Yet a sizable number on here won't unify behind him even though he's the only one left.
So who? DeMint?
Perhaps, we'd have to see him actually build a campaign to know.
What if he stumbled like Perry did Sarah?
Perry, the candidate, hurt himself and didn't recover in time to stay in it, Sarah teased but never entered. So, no, these two were not strong candidates, one wasn't a candidate at all.
A strong candidate would be one who A) Entered the race; B) Had and communicated a strong and effective message; C) Campaigned well on the stump and in debates; D) Built an effective organization and staff, including fundraising; E) Unified the base voters.
Who would that be? Obviously no one this time. We really don't have bench strength, though there may likely be others out there I'm not aware of, I've heard names I know little about, that may have been strong candidates.
You want to blame the field rather than place the blame where it belongs
Partly the field for the reasons above (and partly because they did not unify behind one nonRomney). But also us for not unifying, worse working to destroy each other. You may remember that Perry was severely trashed before he got out of the gate, etc. It's axiomatic that opposition to an incumbent has to be united or it fails every time.

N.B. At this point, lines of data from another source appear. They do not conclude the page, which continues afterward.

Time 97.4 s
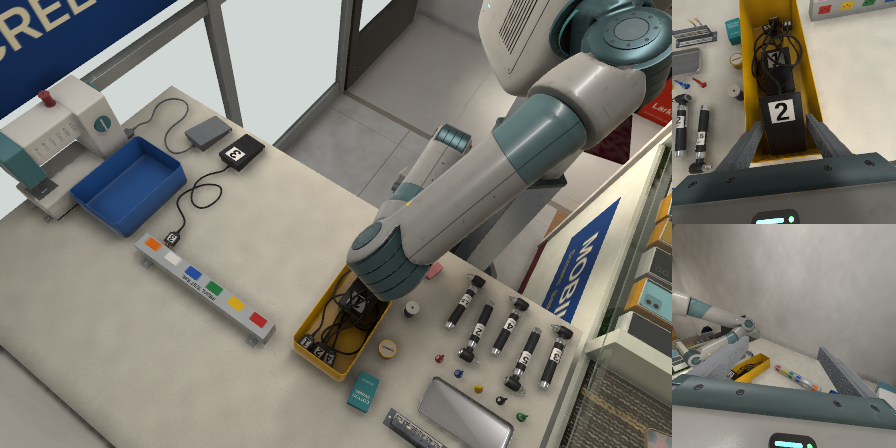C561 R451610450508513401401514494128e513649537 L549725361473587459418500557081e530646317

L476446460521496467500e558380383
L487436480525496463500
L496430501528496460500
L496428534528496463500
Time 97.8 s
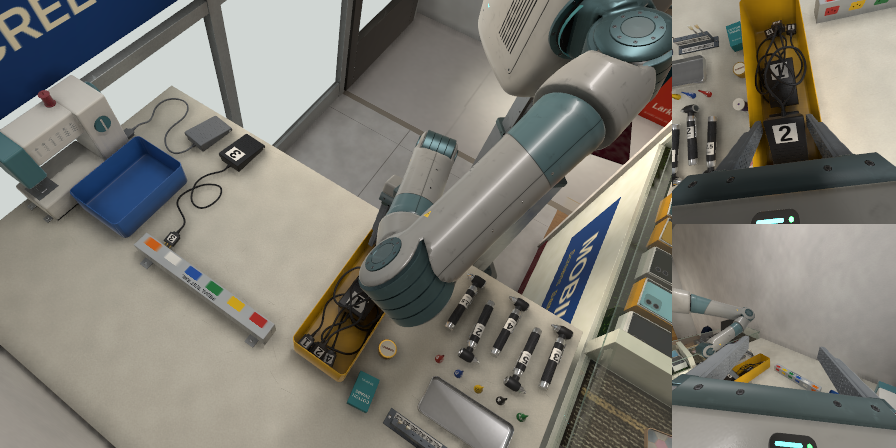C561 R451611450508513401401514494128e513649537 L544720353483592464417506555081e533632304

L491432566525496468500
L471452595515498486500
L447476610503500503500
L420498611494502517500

he blame where it belongs, with the GOPe and the media-e that they play footsie with.
Here I think you misplace the blame. The party didn't make others sit out and it didn't prevent unity behind one other candidate, nor trash the field. And the media? They're against us for the foreseeable future and they've had their candidate beaten before. In any case, I don't see your strategy for defeating the media here.
It went from Bachmann to Cain to Perry (or was it Perry to Cain, I forget) to Newt to Santorum. And in turn, each was attacked by Mitt's GOPe ..

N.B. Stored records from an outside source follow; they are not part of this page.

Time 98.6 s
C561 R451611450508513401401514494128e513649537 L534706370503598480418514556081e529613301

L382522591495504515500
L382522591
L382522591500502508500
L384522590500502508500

They were attacked on here also. Even if the GOP *and* the media disappeared, the notMitt vote was still split.
It was murder in the first degree.
If that's the analogy, I think I've stated my solution; what is yours? How does it work, what is the result?
thanks for your reply.
With all that said, if the primary process could be changed in terms of the order of states, that would possibly allow a conservative to squeak through. But it never will be changed, and if anything, has been made worse for conservatives in recent cycles, as open primaries are skewing the process.
To win as a conservative, you'd need to be independently wealthy, squeaky clean, articulate like Newt and Reagan, likeable like Reagan, on your first wife, have lovely children, and able to use wit to turn ridicule against the Alinskyites. You are right, we don't have anyone out there who fits that bill. Darn.

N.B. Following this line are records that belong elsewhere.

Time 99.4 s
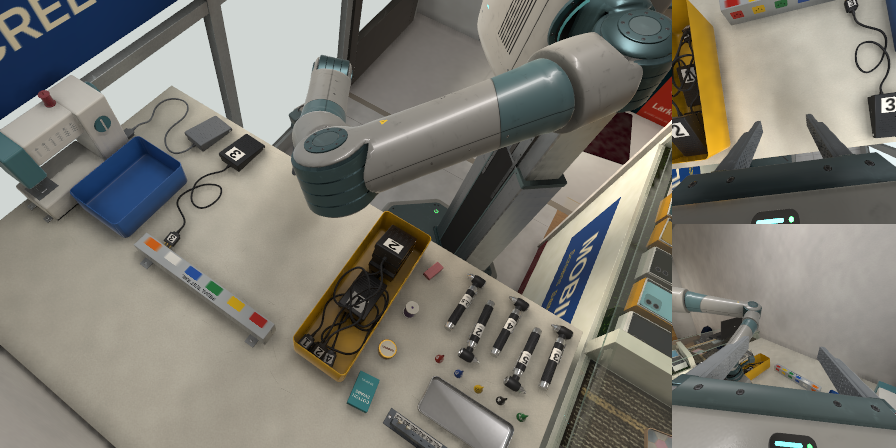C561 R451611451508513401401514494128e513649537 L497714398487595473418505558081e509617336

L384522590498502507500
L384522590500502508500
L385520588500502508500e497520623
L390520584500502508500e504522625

For those reasons, and the many I have stated in this thread, I think it will be easier for conservatives to win the Presidency through a third party campaign than through trying to defeat the Republican machine. It would not have to be a true third party. You just have to be beating the Republican candidate in October, and then try to get the Republican party to coalesce around you by sweet talking how you will unite the Republicans again as President. You could reduce Mittens down to 10 percent of the vote (which is what John Anderson got when Reagan won his first term) If you are ahead of him in October. And when you win, you can rejoin and work with Republicans in the Congress, the way Lieberman did with Democrats, and in the manner of Murkowski. In that scenario, the Republicans want to be with the winner, and conservatives will get control of the party back that way. If the GOPe won't cooperate, they can just go the way of the Whigs.
Your view is a recipe for decades more of RINO socialist candidates, very few of whom will win and none of whom will change anything.